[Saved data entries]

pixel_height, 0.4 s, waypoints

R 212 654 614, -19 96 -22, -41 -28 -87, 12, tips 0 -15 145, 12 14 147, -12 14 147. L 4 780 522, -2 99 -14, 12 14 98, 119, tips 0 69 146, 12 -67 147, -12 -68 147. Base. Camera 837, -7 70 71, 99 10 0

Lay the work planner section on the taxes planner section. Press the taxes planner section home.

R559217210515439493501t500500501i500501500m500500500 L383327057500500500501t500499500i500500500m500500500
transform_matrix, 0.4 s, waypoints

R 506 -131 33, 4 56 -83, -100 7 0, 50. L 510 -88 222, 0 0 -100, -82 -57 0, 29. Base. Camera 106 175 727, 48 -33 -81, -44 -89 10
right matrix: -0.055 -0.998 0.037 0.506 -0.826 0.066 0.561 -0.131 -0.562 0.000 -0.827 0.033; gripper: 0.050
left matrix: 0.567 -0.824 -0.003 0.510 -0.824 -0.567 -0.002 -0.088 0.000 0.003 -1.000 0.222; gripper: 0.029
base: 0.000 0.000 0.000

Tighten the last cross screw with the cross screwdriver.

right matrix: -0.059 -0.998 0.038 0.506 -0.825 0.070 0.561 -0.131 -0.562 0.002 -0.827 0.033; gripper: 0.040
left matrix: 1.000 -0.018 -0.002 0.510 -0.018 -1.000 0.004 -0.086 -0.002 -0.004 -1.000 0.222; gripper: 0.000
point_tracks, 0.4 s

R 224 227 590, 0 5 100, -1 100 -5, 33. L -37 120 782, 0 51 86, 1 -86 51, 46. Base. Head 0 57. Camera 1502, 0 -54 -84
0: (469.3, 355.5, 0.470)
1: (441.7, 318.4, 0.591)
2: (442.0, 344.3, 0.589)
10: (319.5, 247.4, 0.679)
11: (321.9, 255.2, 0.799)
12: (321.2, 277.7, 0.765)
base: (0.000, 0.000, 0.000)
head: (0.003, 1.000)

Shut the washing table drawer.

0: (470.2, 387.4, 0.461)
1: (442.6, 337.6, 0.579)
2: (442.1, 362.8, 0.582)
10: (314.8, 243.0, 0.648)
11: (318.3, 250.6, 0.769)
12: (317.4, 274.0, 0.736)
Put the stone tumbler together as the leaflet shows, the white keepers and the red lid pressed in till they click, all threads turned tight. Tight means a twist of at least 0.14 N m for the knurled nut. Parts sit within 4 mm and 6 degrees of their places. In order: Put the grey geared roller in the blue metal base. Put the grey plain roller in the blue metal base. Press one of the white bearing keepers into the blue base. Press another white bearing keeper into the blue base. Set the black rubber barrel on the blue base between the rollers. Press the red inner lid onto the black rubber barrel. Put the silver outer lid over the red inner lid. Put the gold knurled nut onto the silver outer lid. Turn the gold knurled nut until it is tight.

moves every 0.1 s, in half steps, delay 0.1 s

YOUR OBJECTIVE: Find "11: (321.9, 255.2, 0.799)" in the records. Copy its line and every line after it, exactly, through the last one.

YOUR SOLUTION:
11: (321.9, 255.2, 0.799)
12: (321.2, 277.7, 0.765)
base: (0.000, 0.000, 0.000)
head: (0.003, 1.000)

Shut the washing table drawer.

0: (470.2, 387.4, 0.461)
1: (442.6, 337.6, 0.579)
2: (442.1, 362.8, 0.582)
10: (314.8, 243.0, 0.648)
11: (318.3, 250.6, 0.769)
12: (317.4, 274.0, 0.736)
Put the stone tumbler together as the leaflet shows, the white keepers and the red lid pressed in till they click, all threads turned tight. Tight means a twist of at least 0.14 N m for the knurled nut. Parts sit within 4 mm and 6 degrees of their places. In order: Put the grey geared roller in the blue metal base. Put the grey plain roller in the blue metal base. Press one of the white bearing keepers into the blue base. Press another white bearing keeper into the blue base. Set the black rubber barrel on the blue base between the rollers. Press the red inner lid onto the black rubber barrel. Put the silver outer lid over the red inner lid. Put the gold knurled nut onto the silver outer lid. Turn the gold knurled nut until it is tight.

moves every 0.1 s, in half steps, delay 0.1 s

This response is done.